You've got some virtual threads that encounter this code,

    synchronized(foo) {
      foo.wait()
    }
And some other virtual threads that are in charge of awaking the waiters,

    synchronized(foo) {
      operation()
      foo.notify()
    }
This is a classic approach to the producer/consumer pattern in Java.

If operation() can do a virtual thread suspend, then it's possible to be suspended, relinquish the platform thread, which the scheduler reuses for the consumer and gets blocked on Object.wait. If this happens enough, you can end up with all the platform threads blocked, and no threads available to make progress on the producer.

The problem is that Object.wait doesn't release the virtual thread, which is a pretty major foot gun that I think the JDK team would have liked to avoid but it was too hard to implement correctly in the current JDK's codebase.

1 comments

The only way I can see this being a problem is if the virtual threads can't be stolen from their (now pinned) carrier thread. Because otherwise that's all true of real threads too, blocking them is the whole point of Object.wait.

If there's no work-stealing from pinned carriers (or they're low-finite and normal threads are effectively infinite): yes that'd be a HUGE issue. I would be shocked if they released anything with that limitation though, that would violate some of the core expectations of mutexes and threads - independent ones need to make progress or nearly all patterns can't guarantee progress.

From Java docs for `jdk.virtualThreadScheduler.maxPoolSize`: the default is 256.

So yeah I can see that starving rather quickly, particularly with benchmarking-like workloads. Synchronized is very very common, 256 concurrent calls really doesn't seem all that abnormal.

If that were raised to like max-int32 would things be fine, semantically? That'd mimic real threads limits (no jvm limit at all afaict).

> If there's no work-stealing from pinned carriers (or they're low-finite and normal threads are effectively infinite): yes that'd be a HUGE issue. I would be shocked if they released anything with that limitation though, that would violate some of the core expectations of mutexes and threads - independent ones need to make progress or nearly all patterns can't guarantee progress.

Correct you can't steal the carrier thread from an Object.wait() waiting virtual thread. This is apparently in the pipeline but it is a pretty major limitation.

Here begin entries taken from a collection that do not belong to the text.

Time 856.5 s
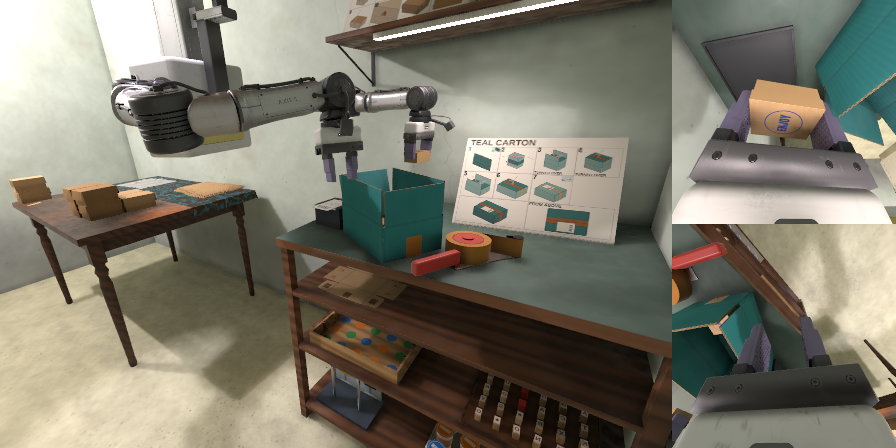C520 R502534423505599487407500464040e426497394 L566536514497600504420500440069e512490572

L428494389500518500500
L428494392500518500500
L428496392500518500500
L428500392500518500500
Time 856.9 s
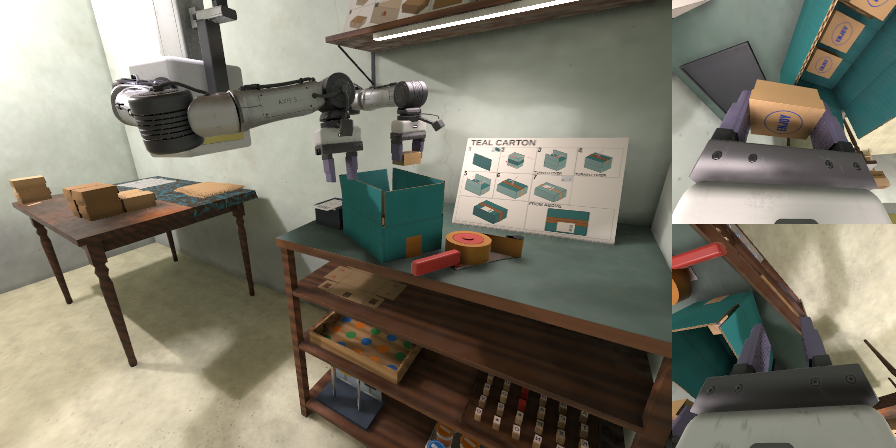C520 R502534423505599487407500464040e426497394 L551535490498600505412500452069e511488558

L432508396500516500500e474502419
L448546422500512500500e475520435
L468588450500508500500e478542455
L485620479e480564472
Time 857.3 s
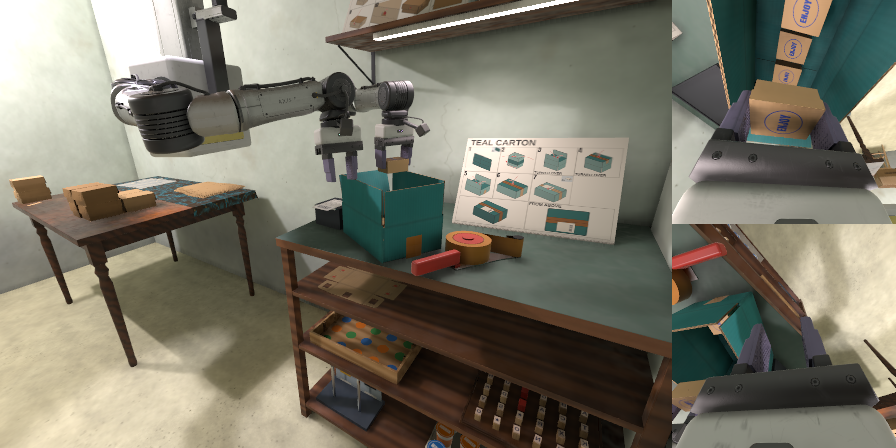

Most cases of synchronized/notify/wait should probably use concurrent collections instead (as message queues) so in greenfield code it's not that big of a deal. Virtual threads make writing consumers/producers using collections way easier too.

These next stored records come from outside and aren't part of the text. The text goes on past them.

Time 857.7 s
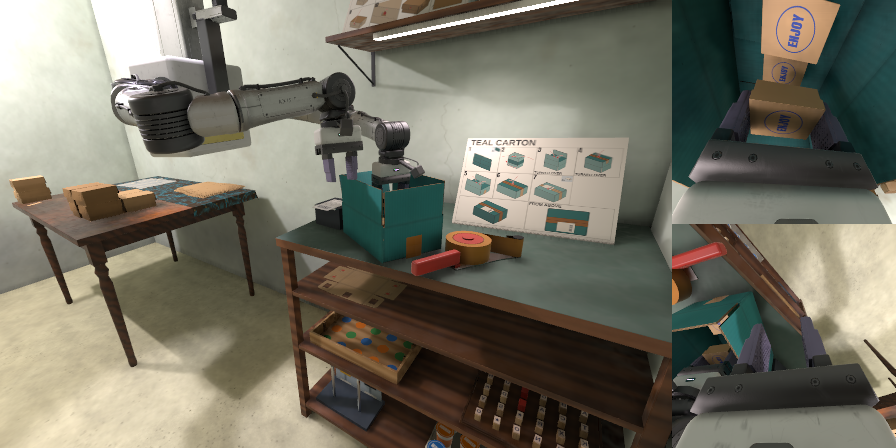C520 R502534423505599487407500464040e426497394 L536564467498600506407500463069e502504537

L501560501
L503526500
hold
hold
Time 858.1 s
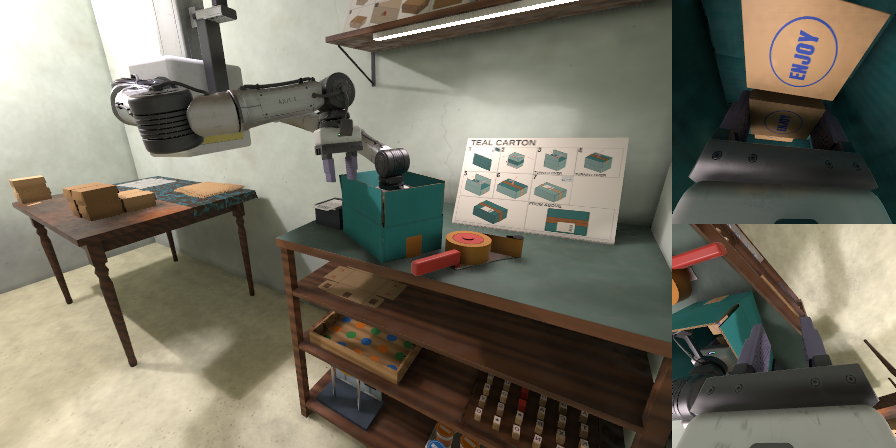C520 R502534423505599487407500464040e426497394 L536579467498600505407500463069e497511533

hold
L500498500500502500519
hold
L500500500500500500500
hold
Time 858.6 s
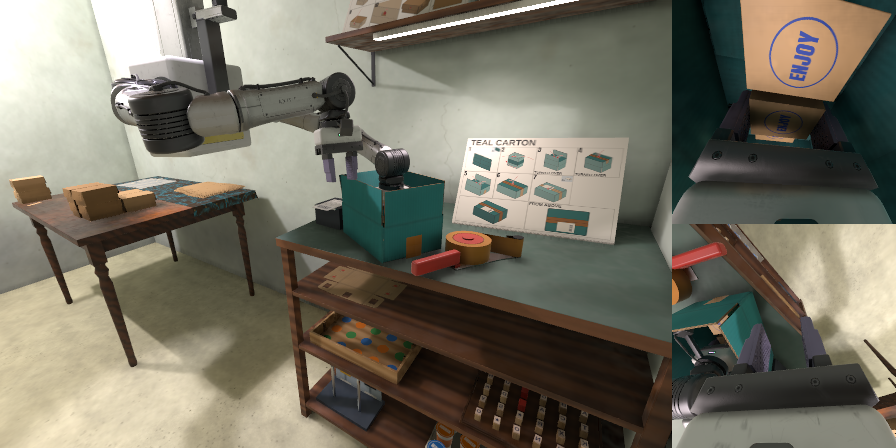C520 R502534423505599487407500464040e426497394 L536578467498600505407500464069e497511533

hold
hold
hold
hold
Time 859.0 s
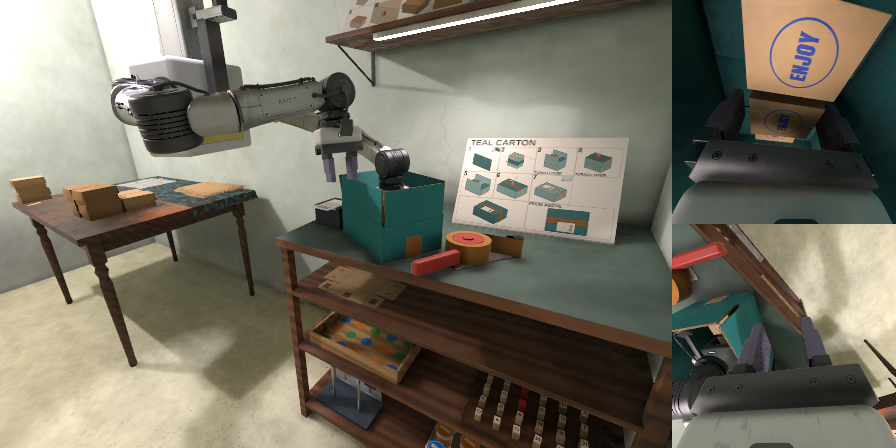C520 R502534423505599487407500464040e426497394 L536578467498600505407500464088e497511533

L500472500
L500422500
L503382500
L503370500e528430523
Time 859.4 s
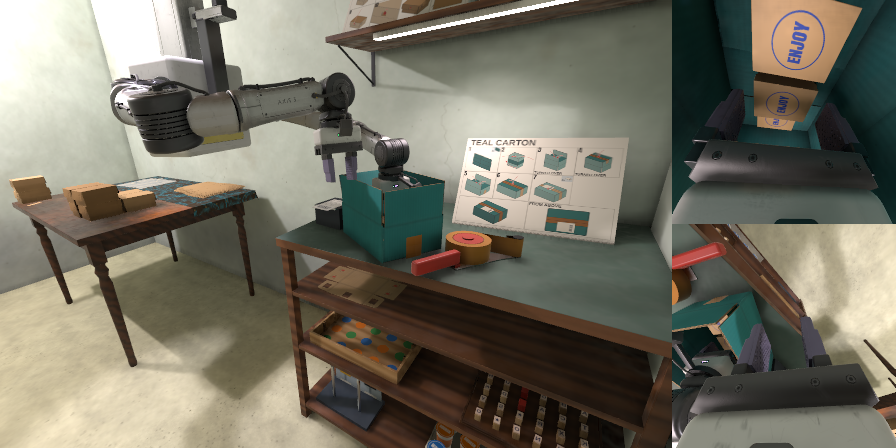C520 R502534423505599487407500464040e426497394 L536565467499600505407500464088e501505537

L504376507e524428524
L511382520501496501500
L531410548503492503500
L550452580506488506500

Sadly, most Java projects are not greenfield projects.

>Correct you can't steal the carrier thread from an Object.wait() waiting virtual thread. This is apparently in the pipeline but it is a pretty major limitation.

I mean stealing other virtual threads from the pinned carrier thread (except for the one pinning it) so they can make progress. Normal work-stealing stuff - the queue(thread) is blocked(pinned), so process that task(virtual thread) in a different queue(thread).

It makes sense that a pinned thread remains pinned with the virtual thread that pinned it.

The 256 default carrier thread limit is going to frequently be a problem though, yeah. That's more than enough to cause all this, and it's a pretty crazy default imo.